New Insights in the Fight against HIV.

Effective antiviral immune responses rely on the host's genetic background and its interaction with the surrounding environment [...].

Effective antiviral immune responses rely on the host’s genetic background and its interaction with the surrounding environment. Chronic viral infections, including HIV, result in significant and often irreversible changes in the function of the immune system, among other organs, thus progressively affecting the course of disease if left unchecked.
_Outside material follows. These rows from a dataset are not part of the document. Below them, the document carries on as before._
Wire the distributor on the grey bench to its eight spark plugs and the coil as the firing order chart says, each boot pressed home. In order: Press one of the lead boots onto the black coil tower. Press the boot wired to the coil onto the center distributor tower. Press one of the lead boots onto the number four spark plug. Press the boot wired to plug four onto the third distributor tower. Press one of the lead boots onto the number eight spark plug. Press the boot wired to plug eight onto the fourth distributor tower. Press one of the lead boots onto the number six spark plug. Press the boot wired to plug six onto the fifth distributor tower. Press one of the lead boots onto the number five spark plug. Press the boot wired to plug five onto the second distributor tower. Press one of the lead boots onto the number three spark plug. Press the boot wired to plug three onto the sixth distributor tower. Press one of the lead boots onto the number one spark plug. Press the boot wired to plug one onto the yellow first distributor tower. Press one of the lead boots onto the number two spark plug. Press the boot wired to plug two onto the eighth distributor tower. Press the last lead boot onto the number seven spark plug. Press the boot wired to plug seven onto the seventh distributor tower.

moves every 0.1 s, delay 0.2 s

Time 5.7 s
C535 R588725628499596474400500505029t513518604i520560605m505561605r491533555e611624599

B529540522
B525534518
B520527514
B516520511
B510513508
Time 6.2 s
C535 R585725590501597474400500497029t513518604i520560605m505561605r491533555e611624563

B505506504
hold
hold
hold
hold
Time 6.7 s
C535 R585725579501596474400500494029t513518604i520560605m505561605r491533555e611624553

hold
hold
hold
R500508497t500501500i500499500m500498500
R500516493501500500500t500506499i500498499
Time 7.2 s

In addition to depleting one of the main components of our immune arsenal, namely CD4 T cells, the establishment of a latent infection characteristic of HIV, i.e., virus reservoir, makes life-long pharmacological treatment the only therapeutic option available to date.

A number of immunological and genetic correlates of susceptibility to infection have been identified over the years, either restricting HIV entry and/or its replication by directly interacting with the virus components or modulating mediators of the host antiviral/inflammatory response. Among the virus restriction factors, type I IFNs and the related interferon stimulated genes (ISGs) represent the first line of defense that virtually any cell can deploy to fight an infection. Such a response is activated when pathogen-associated molecular patterns (PAMPs), such as the virus genome, are recognized by cellular pattern recognition receptors (PRR), including Toll-like receptors (TLRs).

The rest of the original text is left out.